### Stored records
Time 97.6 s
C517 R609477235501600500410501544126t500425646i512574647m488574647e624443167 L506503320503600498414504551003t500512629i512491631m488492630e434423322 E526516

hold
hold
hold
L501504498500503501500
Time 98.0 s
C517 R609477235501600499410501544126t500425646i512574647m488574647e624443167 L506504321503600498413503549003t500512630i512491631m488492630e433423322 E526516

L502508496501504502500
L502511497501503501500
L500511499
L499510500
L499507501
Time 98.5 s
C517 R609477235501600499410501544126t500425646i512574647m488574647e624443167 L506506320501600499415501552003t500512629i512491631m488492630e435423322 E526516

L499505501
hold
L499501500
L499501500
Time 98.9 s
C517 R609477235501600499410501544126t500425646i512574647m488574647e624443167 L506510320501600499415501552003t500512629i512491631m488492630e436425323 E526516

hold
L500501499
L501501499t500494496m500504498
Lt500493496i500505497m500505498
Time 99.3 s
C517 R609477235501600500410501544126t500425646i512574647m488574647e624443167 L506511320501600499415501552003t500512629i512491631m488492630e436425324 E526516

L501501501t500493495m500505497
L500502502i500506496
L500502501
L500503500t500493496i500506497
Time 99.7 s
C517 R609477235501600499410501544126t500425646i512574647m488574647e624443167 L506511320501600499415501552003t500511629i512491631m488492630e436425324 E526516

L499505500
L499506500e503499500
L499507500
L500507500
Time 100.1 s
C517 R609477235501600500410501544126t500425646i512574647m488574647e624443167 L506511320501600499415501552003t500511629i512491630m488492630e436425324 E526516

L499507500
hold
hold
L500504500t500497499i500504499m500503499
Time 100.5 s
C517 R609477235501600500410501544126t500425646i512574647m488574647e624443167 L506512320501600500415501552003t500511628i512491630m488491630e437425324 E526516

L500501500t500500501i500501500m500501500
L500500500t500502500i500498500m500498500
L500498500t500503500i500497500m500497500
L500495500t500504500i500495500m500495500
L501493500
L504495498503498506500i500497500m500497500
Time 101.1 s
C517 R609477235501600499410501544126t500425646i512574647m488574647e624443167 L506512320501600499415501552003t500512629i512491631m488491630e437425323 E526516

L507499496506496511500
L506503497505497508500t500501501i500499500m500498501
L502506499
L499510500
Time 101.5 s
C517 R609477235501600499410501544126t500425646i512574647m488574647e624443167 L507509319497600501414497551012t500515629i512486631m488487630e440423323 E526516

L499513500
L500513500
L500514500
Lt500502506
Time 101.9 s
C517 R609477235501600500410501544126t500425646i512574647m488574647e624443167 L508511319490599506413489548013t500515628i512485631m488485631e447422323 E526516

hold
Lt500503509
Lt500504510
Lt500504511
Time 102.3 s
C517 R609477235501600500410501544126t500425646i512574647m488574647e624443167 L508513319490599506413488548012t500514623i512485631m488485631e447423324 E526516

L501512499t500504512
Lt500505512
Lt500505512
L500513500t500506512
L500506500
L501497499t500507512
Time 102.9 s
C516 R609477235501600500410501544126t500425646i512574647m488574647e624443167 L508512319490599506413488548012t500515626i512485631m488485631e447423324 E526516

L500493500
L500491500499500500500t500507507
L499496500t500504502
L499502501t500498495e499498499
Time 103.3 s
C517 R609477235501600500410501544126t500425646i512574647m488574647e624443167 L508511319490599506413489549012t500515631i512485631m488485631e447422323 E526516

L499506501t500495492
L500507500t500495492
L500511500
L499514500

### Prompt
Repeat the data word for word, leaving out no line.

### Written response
Time 97.6 s
C517 R609477235501600500410501544126t500425646i512574647m488574647e624443167 L506503320503600498414504551003t500512629i512491631m488492630e434423322 E526516

hold
hold
hold
L501504498500503501500
Time 98.0 s
C517 R609477235501600499410501544126t500425646i512574647m488574647e624443167 L506504321503600498413503549003t500512630i512491631m488492630e433423322 E526516

L502508496501504502500
L502511497501503501500
L500511499
L499510500
L499507501
Time 98.5 s
C517 R609477235501600499410501544126t500425646i512574647m488574647e624443167 L506506320501600499415501552003t500512629i512491631m488492630e435423322 E526516

L499505501
hold
L499501500
L499501500
Time 98.9 s
C517 R609477235501600499410501544126t500425646i512574647m488574647e624443167 L506510320501600499415501552003t500512629i512491631m488492630e436425323 E526516

hold
L500501499
L501501499t500494496m500504498
Lt500493496i500505497m500505498
Time 99.3 s
C517 R609477235501600500410501544126t500425646i512574647m488574647e624443167 L506511320501600499415501552003t500512629i512491631m488492630e436425324 E526516

L501501501t500493495m500505497
L500502502i500506496
L500502501
L500503500t500493496i500506497
Time 99.7 s
C517 R609477235501600499410501544126t500425646i512574647m488574647e624443167 L506511320501600499415501552003t500511629i512491631m488492630e436425324 E526516

L499505500
L499506500e503499500
L499507500
L500507500
Time 100.1 s
C517 R609477235501600500410501544126t500425646i512574647m488574647e624443167 L506511320501600499415501552003t500511629i512491630m488492630e436425324 E526516

L499507500
hold
hold
L500504500t500497499i500504499m500503499
Time 100.5 s
C517 R609477235501600500410501544126t500425646i512574647m488574647e624443167 L506512320501600500415501552003t500511628i512491630m488491630e437425324 E526516

L500501500t500500501i500501500m500501500
L500500500t500502500i500498500m500498500
L500498500t500503500i500497500m500497500
L500495500t500504500i500495500m500495500
L501493500
L504495498503498506500i500497500m500497500
Time 101.1 s
C517 R609477235501600499410501544126t500425646i512574647m488574647e624443167 L506512320501600499415501552003t500512629i512491631m488491630e437425323 E526516

L507499496506496511500
L506503497505497508500t500501501i500499500m500498501
L502506499
L499510500
Time 101.5 s
C517 R609477235501600499410501544126t500425646i512574647m488574647e624443167 L507509319497600501414497551012t500515629i512486631m488487630e440423323 E526516

L499513500
L500513500
L500514500
Lt500502506
Time 101.9 s
C517 R609477235501600500410501544126t500425646i512574647m488574647e624443167 L508511319490599506413489548013t500515628i512485631m488485631e447422323 E526516

hold
Lt500503509
Lt500504510
Lt500504511
Time 102.3 s
C517 R609477235501600500410501544126t500425646i512574647m488574647e624443167 L508513319490599506413488548012t500514623i512485631m488485631e447423324 E526516

L501512499t500504512
Lt500505512
Lt500505512
L500513500t500506512
L500506500
L501497499t500507512
Time 102.9 s
C516 R609477235501600500410501544126t500425646i512574647m488574647e624443167 L508512319490599506413488548012t500515626i512485631m488485631e447423324 E526516

L500493500
L500491500499500500500t500507507
L499496500t500504502
L499502501t500498495e499498499
Time 103.3 s
C517 R609477235501600500410501544126t500425646i512574647m488574647e624443167 L508511319490599506413489549012t500515631i512485631m488485631e447422323 E526516

L499506501t500495492
L500507500t500495492
L500511500
L499514500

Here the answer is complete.